Глава II. ПАРОХОДНЫЙ ЗАЯЦ

   Ее разбудил стук машины. Она осторожно выглянула из окна каюты и увидела зеркальное гладкое море, на котором дробились яркие лучи солнца.
   Так вот оно, Берингово море. Оно всегда рисовалось ей, в таинственной дымке ее школьных воспоминаний, в виде печальной, покрытой туманом водной пустыни. И вот она видела перед собой зеркальную, залитую солнцем ширь открытого моря, под поверхностью которого редкие неповоротливые рыбы уплывали от колес парохода. Блестящая, гладкая голова поднялась под водой, и она услышала крик: «Тюлень, тюлень!»
   Одеваясь, девушка внимательно разглядывала разные предметы личного обихода, разбросанные по каюте, пытаясь угадать по ним, что представляют собой их владельцы.
   Первое, что бросилось ей в глаза, был туалетный прибор из множества предметов в медной оправе и в кожаных футлярах. Все металлические части были прекрасной ручной выработки; на них были выгравированы инициалы Гленистэра. Вещи эти свидетельствовали о некоторой расточительности и склонности к комфорту и казались неуместными в дорожном снаряжении северного золотоискателя так же, как и собрание сочинений Мопассана.
   Затем она нашла «Семь Морей» Киплинга с многочисленными заметками на полях и почувствовала, что напала на след.
   Грубость и резкость этих поэм всегда отталкивали ее, хотя она смутно ощущала всю их великолепную жизненность и размах.

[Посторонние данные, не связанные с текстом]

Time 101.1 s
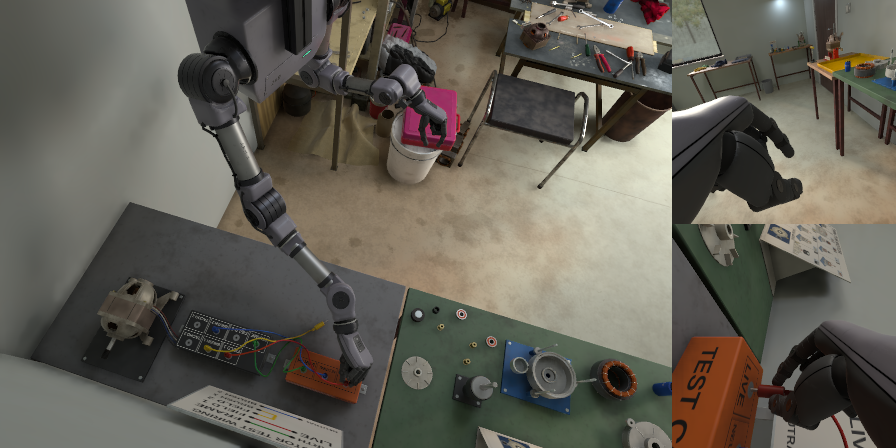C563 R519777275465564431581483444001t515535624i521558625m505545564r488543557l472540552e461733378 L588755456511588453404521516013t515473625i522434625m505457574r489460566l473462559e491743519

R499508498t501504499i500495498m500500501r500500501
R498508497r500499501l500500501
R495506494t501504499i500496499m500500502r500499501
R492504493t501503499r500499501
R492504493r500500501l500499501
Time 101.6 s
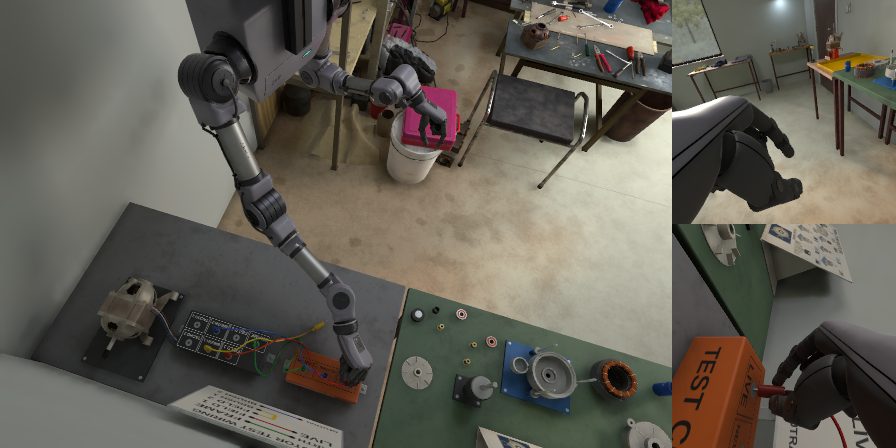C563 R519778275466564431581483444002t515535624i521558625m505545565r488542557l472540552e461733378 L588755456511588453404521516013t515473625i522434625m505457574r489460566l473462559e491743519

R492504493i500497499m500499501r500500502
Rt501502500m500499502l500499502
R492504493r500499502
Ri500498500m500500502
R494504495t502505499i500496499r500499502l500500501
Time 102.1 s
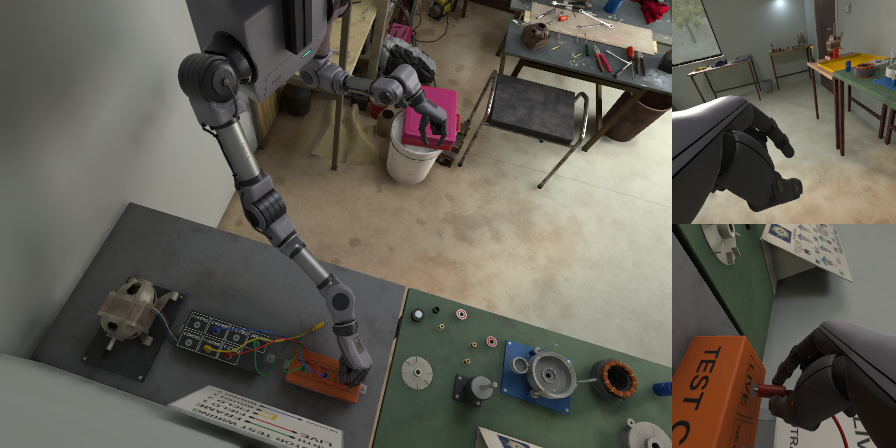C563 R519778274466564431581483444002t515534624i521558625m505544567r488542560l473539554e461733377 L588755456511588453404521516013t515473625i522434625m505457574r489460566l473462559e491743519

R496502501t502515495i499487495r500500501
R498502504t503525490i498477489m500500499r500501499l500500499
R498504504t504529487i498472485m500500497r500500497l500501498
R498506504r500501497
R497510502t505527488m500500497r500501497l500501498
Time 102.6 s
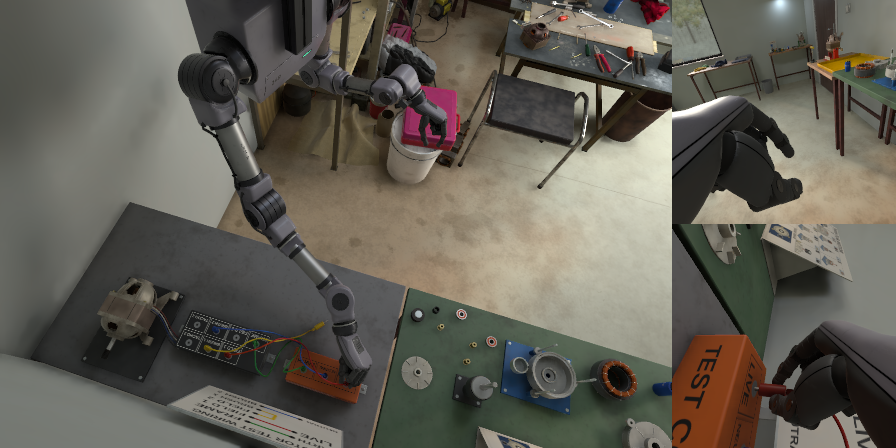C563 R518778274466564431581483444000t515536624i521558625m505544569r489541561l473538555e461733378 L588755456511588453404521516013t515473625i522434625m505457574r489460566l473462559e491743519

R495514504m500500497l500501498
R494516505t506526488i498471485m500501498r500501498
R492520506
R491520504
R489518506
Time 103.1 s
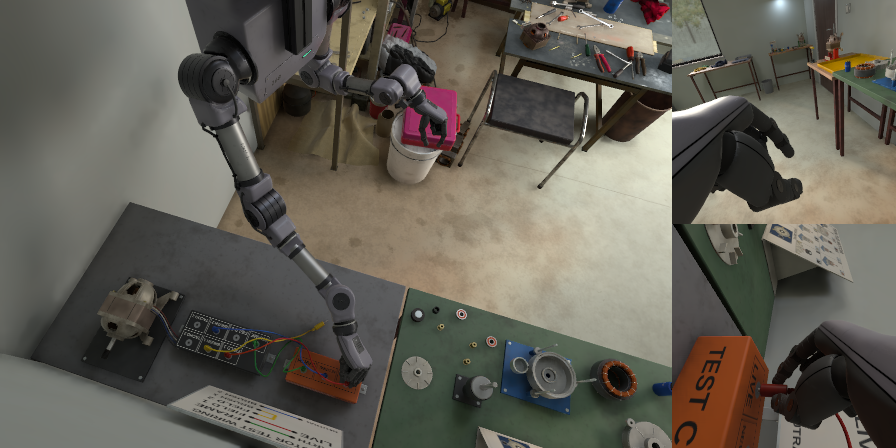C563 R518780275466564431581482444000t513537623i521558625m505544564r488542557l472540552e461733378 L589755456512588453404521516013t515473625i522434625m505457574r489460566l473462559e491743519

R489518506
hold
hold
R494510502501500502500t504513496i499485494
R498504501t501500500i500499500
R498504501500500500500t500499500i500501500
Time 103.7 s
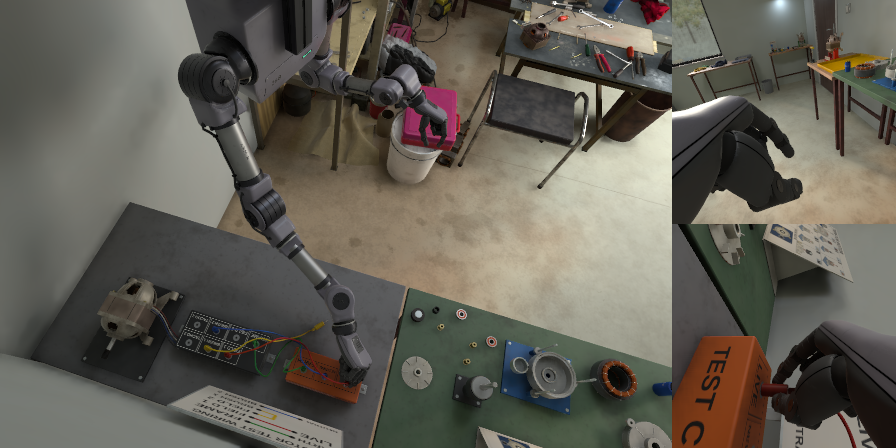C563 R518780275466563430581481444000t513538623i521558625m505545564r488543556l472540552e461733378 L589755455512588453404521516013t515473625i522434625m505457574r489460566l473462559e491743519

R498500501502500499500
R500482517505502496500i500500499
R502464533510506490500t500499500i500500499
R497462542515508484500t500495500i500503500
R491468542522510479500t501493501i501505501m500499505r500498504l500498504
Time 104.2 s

   Девушка впервые в жизни покинула сень жизненного благополучия. Она мало сталкивалась с действительностью и потому не могла понять, что истина подчас бывает грубой и отталкивающей в своей наготе.
   Книга подтвердила правильность ее оценки младшего из двух компаньонов.
   На крюке в поношенной и почерневшей кобуре висел большой револьвер, по-видимому, служивший верой и правдой в течение многих лет. Он молча говорил о седовласом Дэкстри, который постучал в дверь, еще прежде чем она успела обозреть остальные вещи, и, войдя, мягко обратился к ней:
   — Мальчик пошел вниз к стюарду за едой. Он сейчас придет. Как вам спалось?
   — Отлично, благодарю вас, — солгала она, — но я думаю, что мне пора дать вам объяснения.
   — Подождите, — прервал ее старик, — никаких объяснений не надо, пока вам самой не захочется их дать. Вы попали в беду — это очень неприятно; мы помогли вам — это вполне естественно. Никаких вопросов — такова Аляска.
   — Да, но я знаю, вы можете подумать…
   — Меня интересует только одно, — продолжал ее собеседник, не обращая внимания на ее слова, — каким образом нам удастся прятать вас впредь. Стюард должен убирать эту каюту, и кто-нибудь наверное увидит, как мы носим сюда еду.
   — Пускай все знают, лишь бы меня не отослали назад. Ведь вы этого не допустите, правда?
   Она напряженно ждала его ответа.
   — Отослать вас? Разве вы не знаете, что пароход идет в Ном? Во время погони за золотом не принято поворачивать обратно, а этого похода, в котором вы принимаете участие, капитан не захотел, да и не мог бы вернуться, груз его слишком ценен, а компания платит по пяти тысяч в день за пароход. Нет, мы не вернемся, чтобы выгрузить двух-трех зайцев по пяти тысяч за штуку. Да и другие пассажиры все равно не позволили бы: для них слишком дорого время.
   Звон тарелок прервал их разговор, и Дэкстри собирался было открыть дверь, когда рука его в нерешительности повисла в воздухе: он услышал добродушное приветствие капитана парохода.
   — Ого, Гленистэр, куда вам такой обильный завтрак?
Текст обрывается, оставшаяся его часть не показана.